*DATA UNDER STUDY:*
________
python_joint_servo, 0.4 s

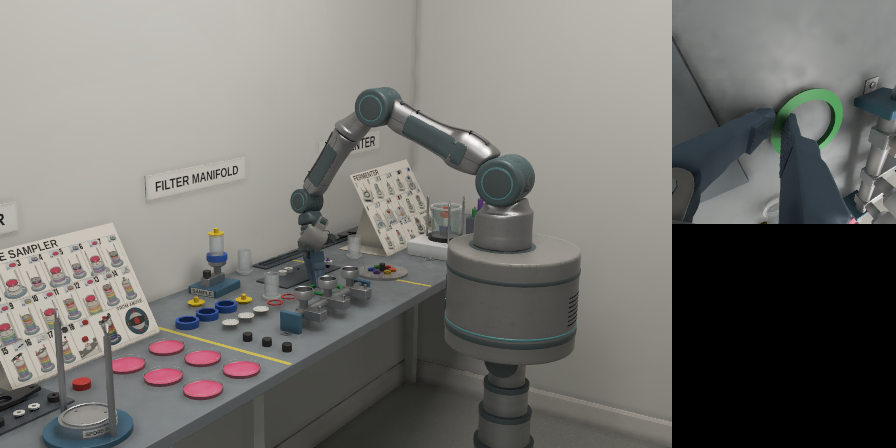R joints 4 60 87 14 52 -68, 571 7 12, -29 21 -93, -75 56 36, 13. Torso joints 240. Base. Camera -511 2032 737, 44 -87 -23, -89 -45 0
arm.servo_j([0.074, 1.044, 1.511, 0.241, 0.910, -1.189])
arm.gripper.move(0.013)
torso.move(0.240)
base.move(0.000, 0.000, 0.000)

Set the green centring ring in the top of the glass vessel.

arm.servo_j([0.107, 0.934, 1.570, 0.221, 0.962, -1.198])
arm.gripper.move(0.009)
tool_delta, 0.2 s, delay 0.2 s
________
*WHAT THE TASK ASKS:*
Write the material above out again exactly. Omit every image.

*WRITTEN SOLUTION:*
python_joint_servo, 0.4 s

R joints 4 60 87 14 52 -68, 571 7 12, -29 21 -93, -75 56 36, 13. Torso joints 240. Base. Camera -511 2032 737, 44 -87 -23, -89 -45 0
arm.servo_j([0.074, 1.044, 1.511, 0.241, 0.910, -1.189])
arm.gripper.move(0.013)
torso.move(0.240)
base.move(0.000, 0.000, 0.000)

Set the green centring ring in the top of the glass vessel.

arm.servo_j([0.107, 0.934, 1.570, 0.221, 0.962, -1.198])
arm.gripper.move(0.009)
tool_delta, 0.2 s, delay 0.2 s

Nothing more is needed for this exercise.